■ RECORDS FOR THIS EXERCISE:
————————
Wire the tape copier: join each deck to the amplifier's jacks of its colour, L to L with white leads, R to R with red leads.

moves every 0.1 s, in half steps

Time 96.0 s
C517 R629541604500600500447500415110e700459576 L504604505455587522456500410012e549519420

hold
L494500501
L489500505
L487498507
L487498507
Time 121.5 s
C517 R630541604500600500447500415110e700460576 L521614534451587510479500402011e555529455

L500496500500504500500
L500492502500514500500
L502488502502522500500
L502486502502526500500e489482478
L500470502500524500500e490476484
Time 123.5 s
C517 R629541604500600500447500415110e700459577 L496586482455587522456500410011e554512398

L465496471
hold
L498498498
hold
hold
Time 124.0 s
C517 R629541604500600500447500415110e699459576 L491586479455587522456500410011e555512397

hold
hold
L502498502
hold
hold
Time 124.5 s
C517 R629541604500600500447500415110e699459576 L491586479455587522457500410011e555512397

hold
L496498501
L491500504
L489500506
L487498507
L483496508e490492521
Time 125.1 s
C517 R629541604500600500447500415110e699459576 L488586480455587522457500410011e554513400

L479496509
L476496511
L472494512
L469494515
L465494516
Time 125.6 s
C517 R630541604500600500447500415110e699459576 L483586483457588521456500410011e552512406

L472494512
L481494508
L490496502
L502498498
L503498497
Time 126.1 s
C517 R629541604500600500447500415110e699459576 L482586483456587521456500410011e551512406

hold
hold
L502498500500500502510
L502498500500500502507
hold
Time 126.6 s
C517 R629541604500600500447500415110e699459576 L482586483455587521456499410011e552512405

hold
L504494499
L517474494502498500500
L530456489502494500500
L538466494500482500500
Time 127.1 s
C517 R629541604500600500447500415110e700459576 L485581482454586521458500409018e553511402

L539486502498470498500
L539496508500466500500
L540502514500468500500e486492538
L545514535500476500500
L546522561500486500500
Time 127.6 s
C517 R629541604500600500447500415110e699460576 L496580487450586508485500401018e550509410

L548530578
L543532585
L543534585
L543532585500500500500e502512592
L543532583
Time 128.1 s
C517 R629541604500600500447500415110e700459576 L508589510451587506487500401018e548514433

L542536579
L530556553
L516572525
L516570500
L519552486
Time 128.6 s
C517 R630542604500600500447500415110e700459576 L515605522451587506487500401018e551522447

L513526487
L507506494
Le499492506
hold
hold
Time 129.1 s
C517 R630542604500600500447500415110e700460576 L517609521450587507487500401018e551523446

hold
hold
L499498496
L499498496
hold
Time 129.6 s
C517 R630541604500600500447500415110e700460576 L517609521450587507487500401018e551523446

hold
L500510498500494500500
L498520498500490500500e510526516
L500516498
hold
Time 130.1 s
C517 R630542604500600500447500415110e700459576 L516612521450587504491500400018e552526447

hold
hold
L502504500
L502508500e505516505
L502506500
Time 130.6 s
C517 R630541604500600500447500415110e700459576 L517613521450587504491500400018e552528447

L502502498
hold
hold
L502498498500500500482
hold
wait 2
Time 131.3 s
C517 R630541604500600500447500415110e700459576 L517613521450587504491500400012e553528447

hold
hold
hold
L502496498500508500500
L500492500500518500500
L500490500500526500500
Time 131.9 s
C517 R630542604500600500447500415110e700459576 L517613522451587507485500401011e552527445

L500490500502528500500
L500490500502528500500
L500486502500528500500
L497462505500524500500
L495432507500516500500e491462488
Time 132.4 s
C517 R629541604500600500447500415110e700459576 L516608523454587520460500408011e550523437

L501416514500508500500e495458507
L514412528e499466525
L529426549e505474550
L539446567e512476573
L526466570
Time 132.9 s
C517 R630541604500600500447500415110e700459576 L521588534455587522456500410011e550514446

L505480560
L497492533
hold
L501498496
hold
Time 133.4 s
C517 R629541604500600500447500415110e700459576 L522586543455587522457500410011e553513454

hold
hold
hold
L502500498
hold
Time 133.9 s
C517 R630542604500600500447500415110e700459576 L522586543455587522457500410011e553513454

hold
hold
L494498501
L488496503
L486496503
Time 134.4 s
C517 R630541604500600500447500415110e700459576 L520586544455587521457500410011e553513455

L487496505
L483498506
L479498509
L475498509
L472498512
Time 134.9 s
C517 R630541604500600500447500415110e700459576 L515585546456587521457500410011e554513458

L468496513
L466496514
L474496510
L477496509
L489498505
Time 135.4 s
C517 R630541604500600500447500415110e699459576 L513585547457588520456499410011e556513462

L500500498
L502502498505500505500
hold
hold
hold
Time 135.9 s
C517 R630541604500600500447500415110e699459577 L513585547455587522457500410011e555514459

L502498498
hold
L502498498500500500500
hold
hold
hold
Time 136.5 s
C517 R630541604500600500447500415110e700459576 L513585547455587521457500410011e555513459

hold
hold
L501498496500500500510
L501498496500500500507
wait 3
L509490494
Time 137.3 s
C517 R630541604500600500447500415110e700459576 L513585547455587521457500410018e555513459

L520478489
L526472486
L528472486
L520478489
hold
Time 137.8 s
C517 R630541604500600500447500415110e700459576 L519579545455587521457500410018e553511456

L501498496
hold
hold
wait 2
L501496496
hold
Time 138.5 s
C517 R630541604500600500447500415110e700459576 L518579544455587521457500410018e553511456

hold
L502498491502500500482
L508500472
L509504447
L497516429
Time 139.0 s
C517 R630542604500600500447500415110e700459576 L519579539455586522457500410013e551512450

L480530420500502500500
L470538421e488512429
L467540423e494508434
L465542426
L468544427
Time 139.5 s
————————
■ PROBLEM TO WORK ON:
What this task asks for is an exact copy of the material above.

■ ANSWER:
Wire the tape copier: join each deck to the amplifier's jacks of its colour, L to L with white leads, R to R with red leads.

moves every 0.1 s, in half steps

Time 96.0 s
C517 R629541604500600500447500415110e700459576 L504604505455587522456500410012e549519420

hold
L494500501
L489500505
L487498507
L487498507
Time 121.5 s
C517 R630541604500600500447500415110e700460576 L521614534451587510479500402011e555529455

L500496500500504500500
L500492502500514500500
L502488502502522500500
L502486502502526500500e489482478
L500470502500524500500e490476484
Time 123.5 s
C517 R629541604500600500447500415110e700459577 L496586482455587522456500410011e554512398

L465496471
hold
L498498498
hold
hold
Time 124.0 s
C517 R629541604500600500447500415110e699459576 L491586479455587522456500410011e555512397

hold
hold
L502498502
hold
hold
Time 124.5 s
C517 R629541604500600500447500415110e699459576 L491586479455587522457500410011e555512397

hold
L496498501
L491500504
L489500506
L487498507
L483496508e490492521
Time 125.1 s
C517 R629541604500600500447500415110e699459576 L488586480455587522457500410011e554513400

L479496509
L476496511
L472494512
L469494515
L465494516
Time 125.6 s
C517 R630541604500600500447500415110e699459576 L483586483457588521456500410011e552512406

L472494512
L481494508
L490496502
L502498498
L503498497
Time 126.1 s
C517 R629541604500600500447500415110e699459576 L482586483456587521456500410011e551512406

hold
hold
L502498500500500502510
L502498500500500502507
hold
Time 126.6 s
C517 R629541604500600500447500415110e699459576 L482586483455587521456499410011e552512405

hold
L504494499
L517474494502498500500
L530456489502494500500
L538466494500482500500
Time 127.1 s
C517 R629541604500600500447500415110e700459576 L485581482454586521458500409018e553511402

L539486502498470498500
L539496508500466500500
L540502514500468500500e486492538
L545514535500476500500
L546522561500486500500
Time 127.6 s
C517 R629541604500600500447500415110e699460576 L496580487450586508485500401018e550509410

L548530578
L543532585
L543534585
L543532585500500500500e502512592
L543532583
Time 128.1 s
C517 R629541604500600500447500415110e700459576 L508589510451587506487500401018e548514433

L542536579
L530556553
L516572525
L516570500
L519552486
Time 128.6 s
C517 R630542604500600500447500415110e700459576 L515605522451587506487500401018e551522447

L513526487
L507506494
Le499492506
hold
hold
Time 129.1 s
C517 R630542604500600500447500415110e700460576 L517609521450587507487500401018e551523446

hold
hold
L499498496
L499498496
hold
Time 129.6 s
C517 R630541604500600500447500415110e700460576 L517609521450587507487500401018e551523446

hold
L500510498500494500500
L498520498500490500500e510526516
L500516498
hold
Time 130.1 s
C517 R630542604500600500447500415110e700459576 L516612521450587504491500400018e552526447

hold
hold
L502504500
L502508500e505516505
L502506500
Time 130.6 s
C517 R630541604500600500447500415110e700459576 L517613521450587504491500400018e552528447

L502502498
hold
hold
L502498498500500500482
hold
wait 2
Time 131.3 s
C517 R630541604500600500447500415110e700459576 L517613521450587504491500400012e553528447

hold
hold
hold
L502496498500508500500
L500492500500518500500
L500490500500526500500
Time 131.9 s
C517 R630542604500600500447500415110e700459576 L517613522451587507485500401011e552527445

L500490500502528500500
L500490500502528500500
L500486502500528500500
L497462505500524500500
L495432507500516500500e491462488
Time 132.4 s
C517 R629541604500600500447500415110e700459576 L516608523454587520460500408011e550523437

L501416514500508500500e495458507
L514412528e499466525
L529426549e505474550
L539446567e512476573
L526466570
Time 132.9 s
C517 R630541604500600500447500415110e700459576 L521588534455587522456500410011e550514446

L505480560
L497492533
hold
L501498496
hold
Time 133.4 s
C517 R629541604500600500447500415110e700459576 L522586543455587522457500410011e553513454

hold
hold
hold
L502500498
hold
Time 133.9 s
C517 R630542604500600500447500415110e700459576 L522586543455587522457500410011e553513454

hold
hold
L494498501
L488496503
L486496503
Time 134.4 s
C517 R630541604500600500447500415110e700459576 L520586544455587521457500410011e553513455

L487496505
L483498506
L479498509
L475498509
L472498512
Time 134.9 s
C517 R630541604500600500447500415110e700459576 L515585546456587521457500410011e554513458

L468496513
L466496514
L474496510
L477496509
L489498505
Time 135.4 s
C517 R630541604500600500447500415110e699459576 L513585547457588520456499410011e556513462

L500500498
L502502498505500505500
hold
hold
hold
Time 135.9 s
C517 R630541604500600500447500415110e699459577 L513585547455587522457500410011e555514459

L502498498
hold
L502498498500500500500
hold
hold
hold
Time 136.5 s
C517 R630541604500600500447500415110e700459576 L513585547455587521457500410011e555513459

hold
hold
L501498496500500500510
L501498496500500500507
wait 3
L509490494
Time 137.3 s
C517 R630541604500600500447500415110e700459576 L513585547455587521457500410018e555513459

L520478489
L526472486
L528472486
L520478489
hold
Time 137.8 s
C517 R630541604500600500447500415110e700459576 L519579545455587521457500410018e553511456

L501498496
hold
hold
wait 2
L501496496
hold
Time 138.5 s
C517 R630541604500600500447500415110e700459576 L518579544455587521457500410018e553511456

hold
L502498491502500500482
L508500472
L509504447
L497516429
Time 139.0 s
C517 R630542604500600500447500415110e700459576 L519579539455586522457500410013e551512450

L480530420500502500500
L470538421e488512429
L467540423e494508434
L465542426
L468544427
Time 139.5 s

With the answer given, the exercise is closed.